Jangkau 8 Juta Keluarga, Penyaluran BLT Dana Desa Capai Rp20,41 Triliun
STARBANJAR - Realisasi kumulatif program Pemulihan Ekonomi Nasional (PEN) hingga pertengahan Desember 2020 mencapai Rp481,61 triliun, atau 69,3% dari pagu anggaran sebesar Rp695,2 triliun.
Banjar Update
STARBANJAR - Realisasi kumulatif program Pemulihan Ekonomi Nasional (PEN) hingga pertengahan Desember 2020 mencapai Rp481,61 triliun, atau 69,3% dari pagu anggaran sebesar Rp695,2 triliun.
Salah satu program PEN dengan pagu anggaran tertinggi adalah Bantuan Langsung Tunai (BLT) Dana Desa, yang disalurkan Kementerian Desa Pembangunan Daerah Tertinggal dan Transmigrasi (Kemendes PDTT).
Menteri Desa PDTT, Abdul Halim Iskandar mengatakan, BLT Dana Desa yang sudah terealisasi pada kuartal IV-2020 sebesar Rp20,41 triliun dari total pagu anggaran sebesar Rp31,8 triliun.

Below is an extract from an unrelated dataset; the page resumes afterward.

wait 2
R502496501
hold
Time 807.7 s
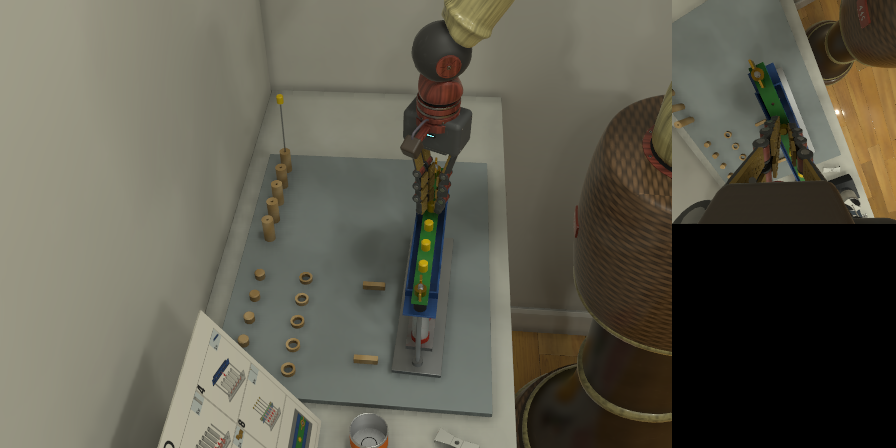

Realisasi ini telah menyentuh kurang lebih 8 juta keluarga penerima manfaat, yang merupakan keluarga miskin non-PKH (Program Keluarga Harapan).
“Artinya mereka belum pernah menerima bantuan jaring pengaman sosial apapun baik PKH, Bantuan Pangan Non Tunai, ataupun Kartu Prakerja,” ujar Abdul Halim, dilansir dari trenasia, Jum'at (18/12/2020).
Dia merincikan dari 8 juta KPM BLT Dana Desa tersebut, 1,45 juta KPM diantaranya kehilangan mata pencaharian, kemudian 5,31 juta KPM layak menerima jaring pengaman sosial tapi tidak terdata.
Sementara terdapat 947.000 KPM terdata dalam data terpadu kesejahteraan sosial (DTKS) namun belum mendapat bantuan. Kemudian, 311.000 memiliki anggota keluarga rentan yang berpenyakit kronis.
Abdul Halim menuturkan BLT Dana Desa adalah satu dari tiga kebijakan besar Kemendes PDTT yang disebut sebagai orkestrasi kebijakan desa merespons pandemi COVID-19.
Tujuannya untuk menjaga kesempatan kerja lewat program Padat Karya Tunai Desa. Sasarannya, keluarga miskin, pengangguran, setengah menganggur, dan kelompok marjinal lainnya.
Politikus PKB ini bahkan mengungkapkan banyak negara yang ingin meniru BLT Dana Desa.
“Profesor Scott Guggenheim dari Georgetown University menyebut bahwa melalui BLT Dana Desa Indonesia telah menjadi pelopor jaring pengaman sosial komplementer. Karena dari 8 juta KPM, setelah kita lihat klaster sosialnya ada 2,4 juta KPM dengan perempuan sebagai Kepala Keluarga. Karenanya banyak negara yang ingin meniru BLT Dana Desa,” tandasnya.